By Katherine Unger Baillie, courtesy of the University of Pennsylvania
It has remained frustratingly difficult to develop a vaccine for HIV/AIDS, in part because the virus, once in our bodies, rapidly reproduces and evolves to escape being killed by the immune system.
“The viruses are constantly producing mutants that evade detection,” said Joshua Plotkin, a professor in the University of Pennsylvania’s Department of Biology in the School of Arts & Sciences. “A single person with HIV may have millions of strains of the virus circulating in the body.”
Yet the body’s immune system can also evolve. Antibody-secreting B-cells compete among themselves to survive and proliferate depending on how well they bind to foreign invaders. They dynamically produce diverse types of antibodies during the course of an infection.
In a new paper in PLOS Genetics, Plotkin, along with postdoctoral researcher Jakub Otwinowski and Armita Nourmohammad, an associate research scholar at Princeton University’s Lewis-Sigler Institute for Integrative Genomics, mathematically modeled these dueling evolutionary processes to understand the conditions that influence how antibodies and viruses interact and adapt to one another over the course of a chronic infection.
Notably, the researchers considered the conditions under which the immune system gives rise to broadly neutralizing antibodies, which can defeat broad swaths of viral strains by targeting the most vital and immutable parts of the viral genome. Their findings, which suggest that presenting the immune system with a large diversity of viral antigens may be the best way to encourage the emergence of such potent antibodies, have implications for designing vaccines against HIV and other chronic infections.
“This isn’t a prescription for how to design an HIV vaccine,” Plotkin said, “but our work provides some quantitative guidance for how to prompt the immune system to elicit broadly neutralizing antibodies.”
The biggest challenge in attempting to model the co-evolution of antibodies and viruses is keeping track of the vast quantity of different genomic sequences that arise in each population during the course of an infection. So the researchers focused on the statistics of the binding interactions between the virus and antibodies.
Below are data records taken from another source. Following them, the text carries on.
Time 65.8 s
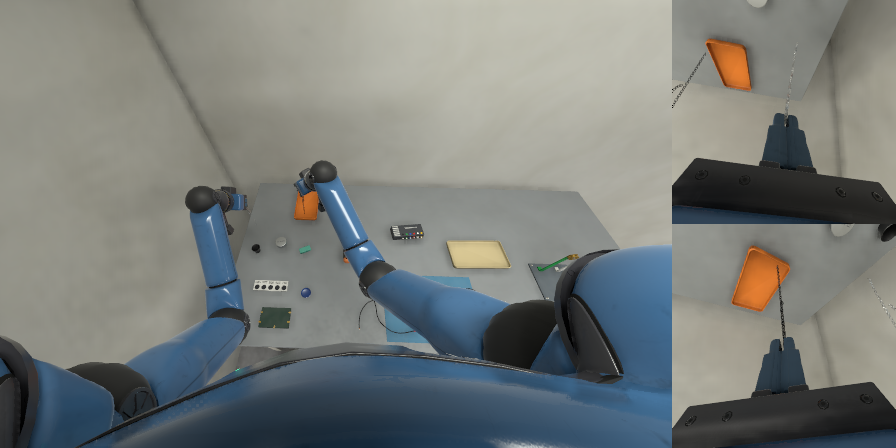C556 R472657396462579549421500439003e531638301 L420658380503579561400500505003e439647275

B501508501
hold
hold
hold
“This is the key analytical trick to simplify the problem,” said Otwinowski. “It would otherwise be impossible to track and write equations for all the interactions.”
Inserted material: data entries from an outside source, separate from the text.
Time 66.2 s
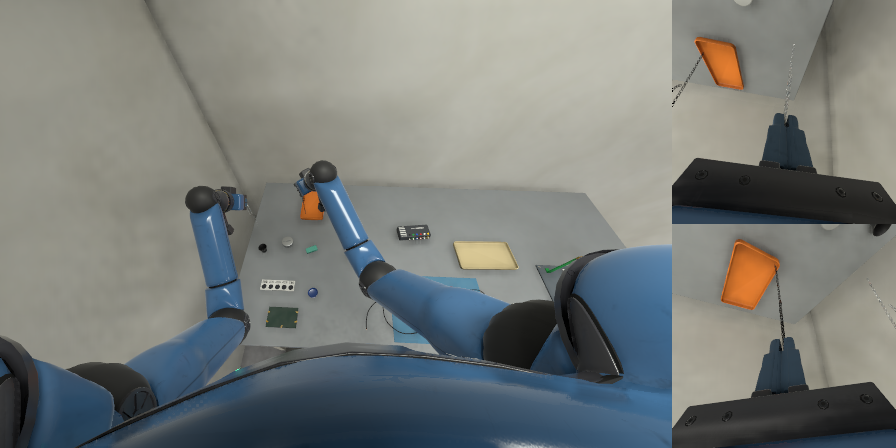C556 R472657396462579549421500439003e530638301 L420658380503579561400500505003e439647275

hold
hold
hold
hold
The researchers constructed a model to examine how mutations would affect the binding affinity between antibodies and viruses. Their model calculated the average binding affinities between the entire population of viral strains and the repertoire of antibodies over time to understand how they co-evolve.
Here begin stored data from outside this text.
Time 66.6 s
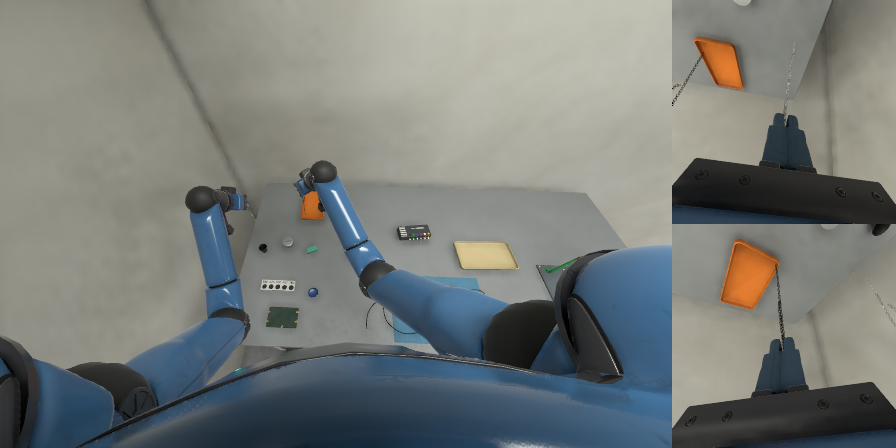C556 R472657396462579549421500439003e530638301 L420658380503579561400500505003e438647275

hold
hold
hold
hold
“It’s one of the things that is unique about our work,” said Nourmohammad. “We’re not only looking at one virus binding to one antibody but the whole diversity of interactions that occur over the course of a chronic infection.”
What they saw was an S-shaped curve, in which sometimes the immune system appeared to control the infection with high levels of binding, but subsequently a viral mutation would arise that could evade neutralization, and then binding affinities would go down.
“The immune system does well if there is active binding between antibodies and virus,” Plotkin said, “and the virus does well if there is not strong binding.”
Such a signature is indicative of a system that is out of equilibrium where the viruses are responding to the antibodies and vice versa. The researchers note that this signature is likely common to many antagonistically co-evolving populations.
To see how well their model matched with data from an actual infection, the researchers looked at time-shifted experimental data from two HIV patients, in which their antibodies were collected at different time points and then “competed” against the viruses that had been in their bodies at different times during their infections.
They saw that these patient data are consistent with their model: Viruses from earlier time points would be largely neutralized by antibodies collected at later time points but could outcompete antibodies collected earlier in infection.
Finally, the researchers used the model to try to understand the conditions under which broadly neutralizing antibodies, which could defeat most strains of virus, would emerge and rise to prominence.
“Despite the effectiveness of broadly neutralizing antibodies, none of the patients with these antibodies has been cured of HIV,” Plotkin said. “It’s just that by the time they develop them, it’s too late and their T-cell repertoire is depleted. This raises the intriguing idea that, if only they could develop these antibodies earlier in infection, they might be prepared to combat an evolving target.”
“The model that we built,” Nourmohammad said, “was able to show that, if viral diversity is very large, the chance that these broadly neutralizing antibodies outcompete more specifically targeted antibodies and proliferate goes up.”
The finding suggests that, in order for a vaccine to elicit these antibodies, it should present a diverse set of viral antigens to the host. That way no one specialist antibody would have a significant fitness advantage, leaving room for the generalist, broadly neutralizing antibodies to succeed.
The researchers said that there has been little theoretical modeling of co-evolutionary systems such as this one. As such, their work could have implications for other co-evolution scenarios.
“Our theory can also apply to other systems, such as bacteria-phage co-evolution,” said Otwinowski, in which viruses infect bacteria, a process that drives bacterial evolution and ecology.
“It could also shed light on the co-evolution of the influenza virus in the context of evolving global immune systems,” Nourmohammad said.
The work was supported by funding from the U.S. National Science Foundation, James S. McDonnell Foundation, David and Lucile Packard Foundation, U.S. Army Research Office and National Institutes of Health.